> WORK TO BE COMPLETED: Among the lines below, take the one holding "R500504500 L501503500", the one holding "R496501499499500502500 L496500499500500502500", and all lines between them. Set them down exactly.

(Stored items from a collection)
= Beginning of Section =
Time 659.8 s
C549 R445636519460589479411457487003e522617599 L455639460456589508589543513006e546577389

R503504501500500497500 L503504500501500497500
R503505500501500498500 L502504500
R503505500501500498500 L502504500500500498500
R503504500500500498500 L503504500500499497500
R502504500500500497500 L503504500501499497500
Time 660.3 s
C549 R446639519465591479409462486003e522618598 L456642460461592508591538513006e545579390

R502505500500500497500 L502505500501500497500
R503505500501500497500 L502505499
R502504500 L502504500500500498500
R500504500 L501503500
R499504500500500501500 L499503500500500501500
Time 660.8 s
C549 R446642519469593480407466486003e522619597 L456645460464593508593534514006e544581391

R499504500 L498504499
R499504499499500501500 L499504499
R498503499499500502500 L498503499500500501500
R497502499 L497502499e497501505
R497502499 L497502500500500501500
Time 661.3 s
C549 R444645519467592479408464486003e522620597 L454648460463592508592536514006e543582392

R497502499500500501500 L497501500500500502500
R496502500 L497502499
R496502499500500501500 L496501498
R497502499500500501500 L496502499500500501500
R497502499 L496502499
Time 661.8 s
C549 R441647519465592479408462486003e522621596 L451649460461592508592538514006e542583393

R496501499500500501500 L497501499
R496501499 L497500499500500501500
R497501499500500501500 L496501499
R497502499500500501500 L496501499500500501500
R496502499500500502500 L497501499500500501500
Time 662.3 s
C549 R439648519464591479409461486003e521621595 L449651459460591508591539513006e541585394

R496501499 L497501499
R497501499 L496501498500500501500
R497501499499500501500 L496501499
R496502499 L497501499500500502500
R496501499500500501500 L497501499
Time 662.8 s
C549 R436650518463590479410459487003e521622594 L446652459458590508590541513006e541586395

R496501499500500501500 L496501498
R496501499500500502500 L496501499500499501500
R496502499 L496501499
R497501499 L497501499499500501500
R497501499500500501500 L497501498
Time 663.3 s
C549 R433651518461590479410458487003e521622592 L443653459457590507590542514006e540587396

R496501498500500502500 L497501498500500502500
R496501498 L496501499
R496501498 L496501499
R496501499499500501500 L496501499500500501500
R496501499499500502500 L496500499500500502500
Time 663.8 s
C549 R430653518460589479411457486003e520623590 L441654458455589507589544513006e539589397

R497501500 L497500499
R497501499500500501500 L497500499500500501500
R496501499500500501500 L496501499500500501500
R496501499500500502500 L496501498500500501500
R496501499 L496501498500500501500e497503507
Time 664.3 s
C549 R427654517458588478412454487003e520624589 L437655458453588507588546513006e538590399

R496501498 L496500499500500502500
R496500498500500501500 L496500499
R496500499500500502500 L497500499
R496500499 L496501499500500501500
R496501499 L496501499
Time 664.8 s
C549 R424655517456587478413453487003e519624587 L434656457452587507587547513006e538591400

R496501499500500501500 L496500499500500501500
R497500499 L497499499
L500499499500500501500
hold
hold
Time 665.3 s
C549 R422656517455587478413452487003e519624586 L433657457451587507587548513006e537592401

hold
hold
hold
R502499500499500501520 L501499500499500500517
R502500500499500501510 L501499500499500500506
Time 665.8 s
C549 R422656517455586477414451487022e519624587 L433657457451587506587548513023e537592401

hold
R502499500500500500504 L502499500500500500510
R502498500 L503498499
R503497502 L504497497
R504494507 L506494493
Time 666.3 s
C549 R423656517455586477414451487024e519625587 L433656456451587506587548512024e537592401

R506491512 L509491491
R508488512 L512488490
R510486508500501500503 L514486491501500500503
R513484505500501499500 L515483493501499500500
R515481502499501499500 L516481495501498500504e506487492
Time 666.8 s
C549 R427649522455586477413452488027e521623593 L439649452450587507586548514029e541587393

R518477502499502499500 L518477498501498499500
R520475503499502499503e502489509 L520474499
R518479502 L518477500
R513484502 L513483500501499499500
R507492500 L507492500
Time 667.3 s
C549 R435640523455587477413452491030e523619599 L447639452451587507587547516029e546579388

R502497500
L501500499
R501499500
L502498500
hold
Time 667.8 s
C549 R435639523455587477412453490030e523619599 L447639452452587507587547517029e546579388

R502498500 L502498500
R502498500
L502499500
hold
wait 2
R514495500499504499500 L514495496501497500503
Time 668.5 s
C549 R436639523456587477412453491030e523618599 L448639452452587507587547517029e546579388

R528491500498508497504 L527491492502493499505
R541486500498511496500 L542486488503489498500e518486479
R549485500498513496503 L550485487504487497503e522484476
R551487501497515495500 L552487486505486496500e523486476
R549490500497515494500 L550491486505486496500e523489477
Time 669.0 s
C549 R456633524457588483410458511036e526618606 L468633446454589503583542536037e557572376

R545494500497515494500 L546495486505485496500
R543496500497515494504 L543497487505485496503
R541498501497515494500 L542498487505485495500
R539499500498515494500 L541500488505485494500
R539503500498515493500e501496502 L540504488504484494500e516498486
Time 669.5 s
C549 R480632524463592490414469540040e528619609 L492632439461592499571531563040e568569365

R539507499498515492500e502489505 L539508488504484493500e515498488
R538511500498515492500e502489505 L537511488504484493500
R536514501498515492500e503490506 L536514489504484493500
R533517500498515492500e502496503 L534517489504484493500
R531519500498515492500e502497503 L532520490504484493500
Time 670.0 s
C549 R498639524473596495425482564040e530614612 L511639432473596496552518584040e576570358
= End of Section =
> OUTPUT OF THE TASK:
R500504500 L501503500
R499504500500500501500 L499503500500500501500
Time 660.8 s
C549 R446642519469593480407466486003e522619597 L456645460464593508593534514006e544581391

R499504500 L498504499
R499504499499500501500 L499504499
R498503499499500502500 L498503499500500501500
R497502499 L497502499e497501505
R497502499 L497502500500500501500
Time 661.3 s
C549 R444645519467592479408464486003e522620597 L454648460463592508592536514006e543582392

R497502499500500501500 L497501500500500502500
R496502500 L497502499
R496502499500500501500 L496501498
R497502499500500501500 L496502499500500501500
R497502499 L496502499
Time 661.8 s
C549 R441647519465592479408462486003e522621596 L451649460461592508592538514006e542583393

R496501499500500501500 L497501499
R496501499 L497500499500500501500
R497501499500500501500 L496501499
R497502499500500501500 L496501499500500501500
R496502499500500502500 L497501499500500501500
Time 662.3 s
C549 R439648519464591479409461486003e521621595 L449651459460591508591539513006e541585394

R496501499 L497501499
R497501499 L496501498500500501500
R497501499499500501500 L496501499
R496502499 L497501499500500502500
R496501499500500501500 L497501499
Time 662.8 s
C549 R436650518463590479410459487003e521622594 L446652459458590508590541513006e541586395

R496501499500500501500 L496501498
R496501499500500502500 L496501499500499501500
R496502499 L496501499
R497501499 L497501499499500501500
R497501499500500501500 L497501498
Time 663.3 s
C549 R433651518461590479410458487003e521622592 L443653459457590507590542514006e540587396

R496501498500500502500 L497501498500500502500
R496501498 L496501499
R496501498 L496501499
R496501499499500501500 L496501499500500501500
R496501499499500502500 L496500499500500502500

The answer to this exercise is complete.